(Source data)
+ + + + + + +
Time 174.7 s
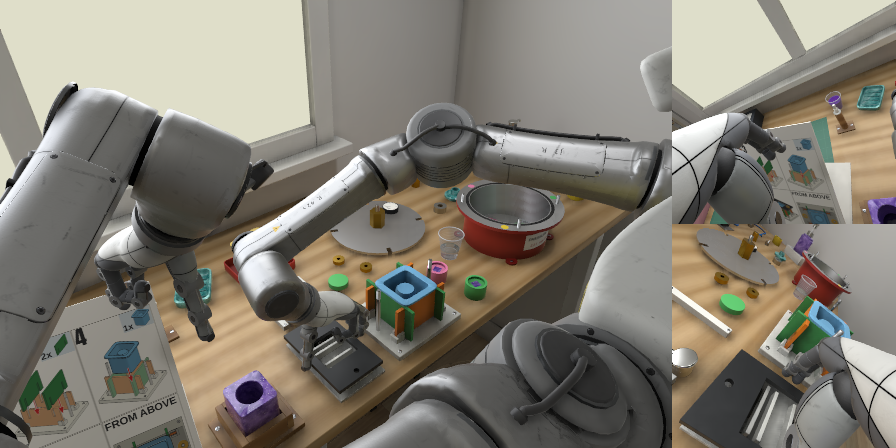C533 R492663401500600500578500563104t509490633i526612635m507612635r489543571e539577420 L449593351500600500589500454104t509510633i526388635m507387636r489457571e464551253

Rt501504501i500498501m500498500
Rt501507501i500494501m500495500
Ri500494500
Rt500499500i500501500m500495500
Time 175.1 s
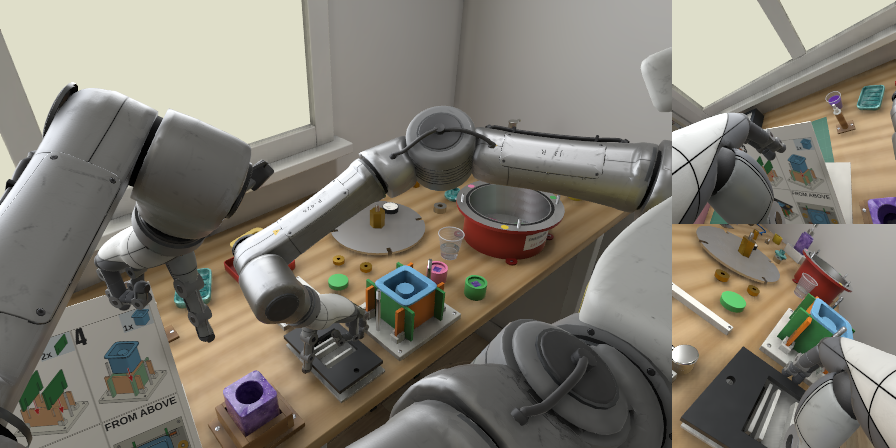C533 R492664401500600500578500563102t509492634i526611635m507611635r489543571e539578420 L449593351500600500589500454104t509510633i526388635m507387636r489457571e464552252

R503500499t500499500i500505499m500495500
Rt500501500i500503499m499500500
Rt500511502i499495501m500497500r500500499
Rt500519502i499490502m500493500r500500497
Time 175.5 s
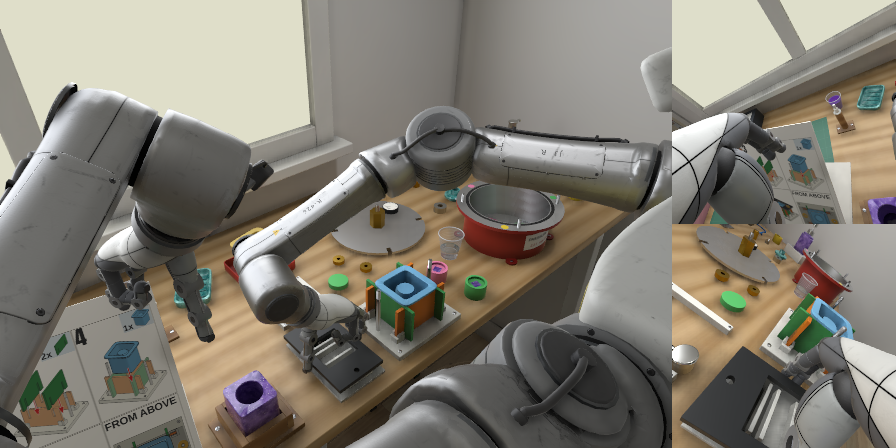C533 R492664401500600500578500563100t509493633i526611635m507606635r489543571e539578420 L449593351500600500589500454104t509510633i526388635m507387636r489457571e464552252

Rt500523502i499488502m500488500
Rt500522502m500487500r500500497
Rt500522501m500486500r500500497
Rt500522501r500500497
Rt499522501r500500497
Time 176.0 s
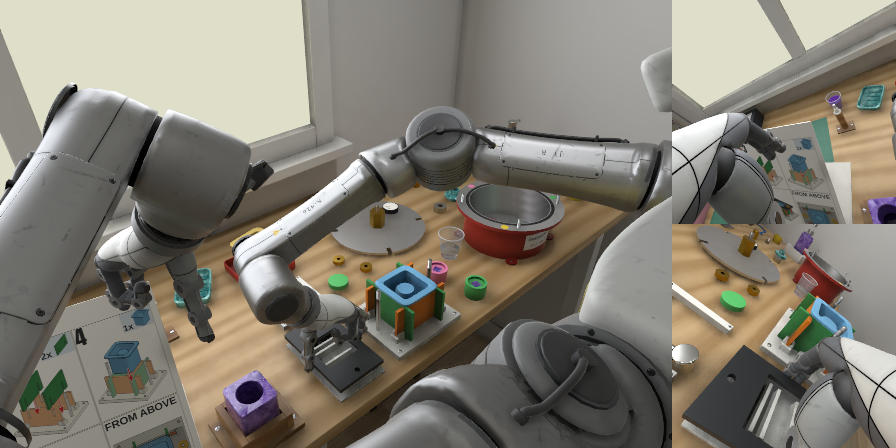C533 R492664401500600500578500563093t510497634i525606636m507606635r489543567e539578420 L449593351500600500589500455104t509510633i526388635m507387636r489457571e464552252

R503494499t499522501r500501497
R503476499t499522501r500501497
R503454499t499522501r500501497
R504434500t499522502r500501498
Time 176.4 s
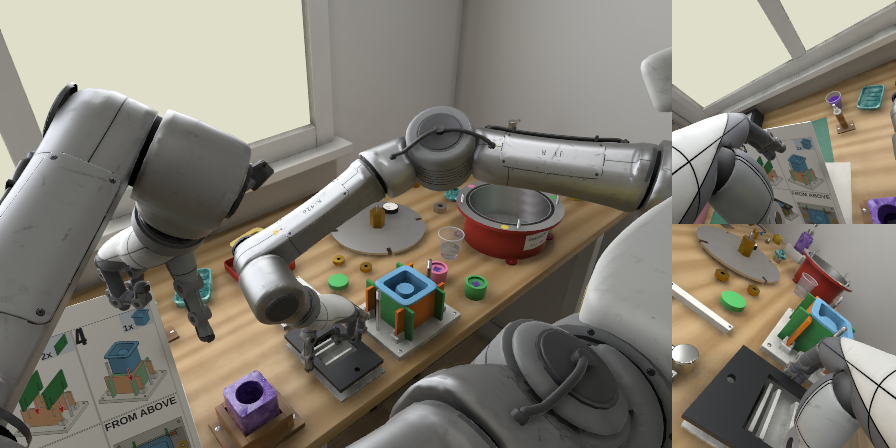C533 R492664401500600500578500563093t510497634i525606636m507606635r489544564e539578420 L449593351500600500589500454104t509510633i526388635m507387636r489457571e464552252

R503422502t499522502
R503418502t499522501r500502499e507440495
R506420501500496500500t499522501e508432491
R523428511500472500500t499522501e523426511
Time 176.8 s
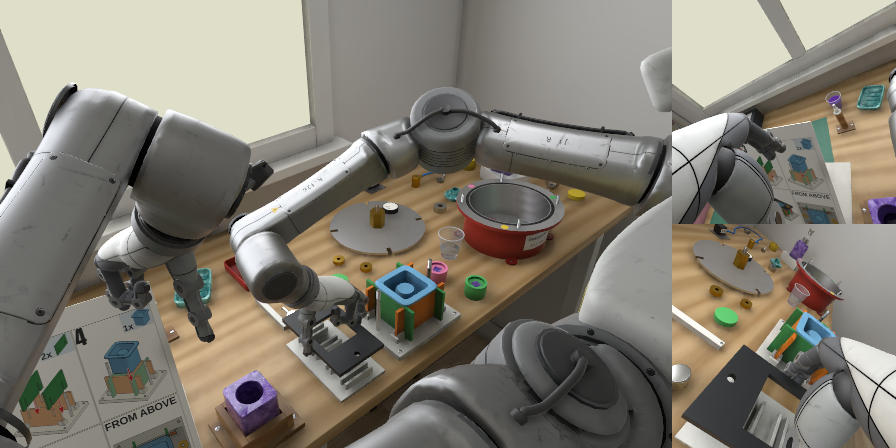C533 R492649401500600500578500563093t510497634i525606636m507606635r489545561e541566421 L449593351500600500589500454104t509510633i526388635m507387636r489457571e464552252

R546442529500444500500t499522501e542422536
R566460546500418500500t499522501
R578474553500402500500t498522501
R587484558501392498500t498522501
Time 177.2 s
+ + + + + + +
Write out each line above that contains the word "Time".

Time 174.7 s
Time 175.1 s
Time 175.5 s
Time 176.0 s
Time 176.4 s
Time 176.8 s
Time 177.2 s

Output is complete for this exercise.